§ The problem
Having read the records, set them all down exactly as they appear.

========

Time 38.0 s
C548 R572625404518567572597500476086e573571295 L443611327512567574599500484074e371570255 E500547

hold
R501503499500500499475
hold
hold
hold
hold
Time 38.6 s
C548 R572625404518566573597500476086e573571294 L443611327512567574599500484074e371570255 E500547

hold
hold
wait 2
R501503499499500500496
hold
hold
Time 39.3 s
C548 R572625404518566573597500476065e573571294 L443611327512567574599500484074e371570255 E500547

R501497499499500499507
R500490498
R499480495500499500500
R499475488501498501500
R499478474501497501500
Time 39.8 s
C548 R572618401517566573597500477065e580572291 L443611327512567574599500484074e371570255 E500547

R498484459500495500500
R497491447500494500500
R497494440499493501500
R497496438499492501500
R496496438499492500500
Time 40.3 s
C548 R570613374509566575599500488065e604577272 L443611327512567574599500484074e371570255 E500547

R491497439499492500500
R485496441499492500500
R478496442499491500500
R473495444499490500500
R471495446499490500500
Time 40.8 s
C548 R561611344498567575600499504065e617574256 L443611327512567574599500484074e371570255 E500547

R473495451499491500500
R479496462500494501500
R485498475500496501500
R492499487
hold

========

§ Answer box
Time 38.0 s
C548 R572625404518567572597500476086e573571295 L443611327512567574599500484074e371570255 E500547

hold
R501503499500500499475
hold
hold
hold
hold
Time 38.6 s
C548 R572625404518566573597500476086e573571294 L443611327512567574599500484074e371570255 E500547

hold
hold
wait 2
R501503499499500500496
hold
hold
Time 39.3 s
C548 R572625404518566573597500476065e573571294 L443611327512567574599500484074e371570255 E500547

R501497499499500499507
R500490498
R499480495500499500500
R499475488501498501500
R499478474501497501500
Time 39.8 s
C548 R572618401517566573597500477065e580572291 L443611327512567574599500484074e371570255 E500547

R498484459500495500500
R497491447500494500500
R497494440499493501500
R497496438499492501500
R496496438499492500500
Time 40.3 s
C548 R570613374509566575599500488065e604577272 L443611327512567574599500484074e371570255 E500547

R491497439499492500500
R485496441499492500500
R478496442499491500500
R473495444499490500500
R471495446499490500500
Time 40.8 s
C548 R561611344498567575600499504065e617574256 L443611327512567574599500484074e371570255 E500547

R473495451499491500500
R479496462500494501500
R485498475500496501500
R492499487
hold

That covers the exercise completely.